The visa process for Iranians was already far from smooth. The path to an American visa usually involves a pricey trip to Dubai or Turkey in order to access American consular services that are unavailable in Iran. This time an uncle and a cousin had their visa appointments abruptly cancelled. Then on Jan. 24, news broke of Trump’s expected plan, ending any hope that they’ll be able to attend the ceremony.
“It’s really difficult to swallow,” Farshneshani tells TIME. “I imagined them being at my wedding, from when I was very young, a little girl, getting married and thinking, my best friend, who’s my cousin at my wedding. She got married, I went to her wedding.” She had no choice but to strike her family’s names from her guestlist.

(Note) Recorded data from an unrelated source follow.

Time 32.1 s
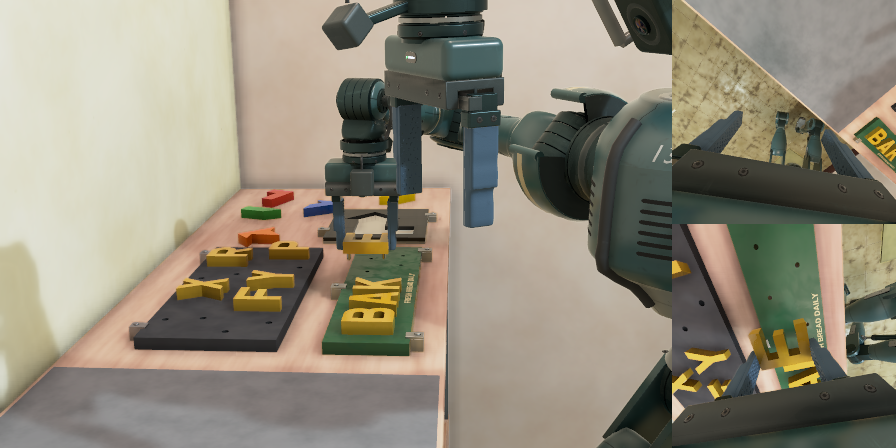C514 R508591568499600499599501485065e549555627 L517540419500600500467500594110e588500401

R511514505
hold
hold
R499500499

Faisal, 26, an Iraqi asylum seeker in Baltimore
Originally from Baghdad, Faisal has been living in the United States for about 10 months. Back in Iraq, he worked as a writer and producer on a political satire show called al-Bashir Show. The program made fun of everyone from Iraq’s politicians to the Islamic State gunmen who seized much of the country in 2014. As a result, Faisal and the others working on the show received repeated death threats. Fearing for his safety, he cannot return to Iraq. He asked to be identified by his first name only.
Faisal has two brothers, one living in Baltimore, and another, who left Iraq after working with a company contracted by the United States presence there. His parents are also in Jordan. He’d like them to join him in the United States, but Trump’s executive order throws his plans into doubt.
“There’s going to be certainty about the extent to which we’re screwed when he actually signs the document, but right now we’re in limbo,” he tells TIME.
“I’m really freaking out, and I’m not one who’s easily freaked out,” he says. “I live here alone. My brother lives here as well. But I’ve been living with my family my entire life. We’re very close. I’ve been telling myself ever since I came here that, well, it’s just going to be a few months or a couple of years, and they can actually come here and start a life.”
“I try to be as pragmatic as possible. My brother and my dad keep calling me about my take on everything, and I wish, I really wish at the time that I could tell them, ‘Oh, don’t worry! It’s going to be fine.’ Because it’s just not. It’s not going to be fine.”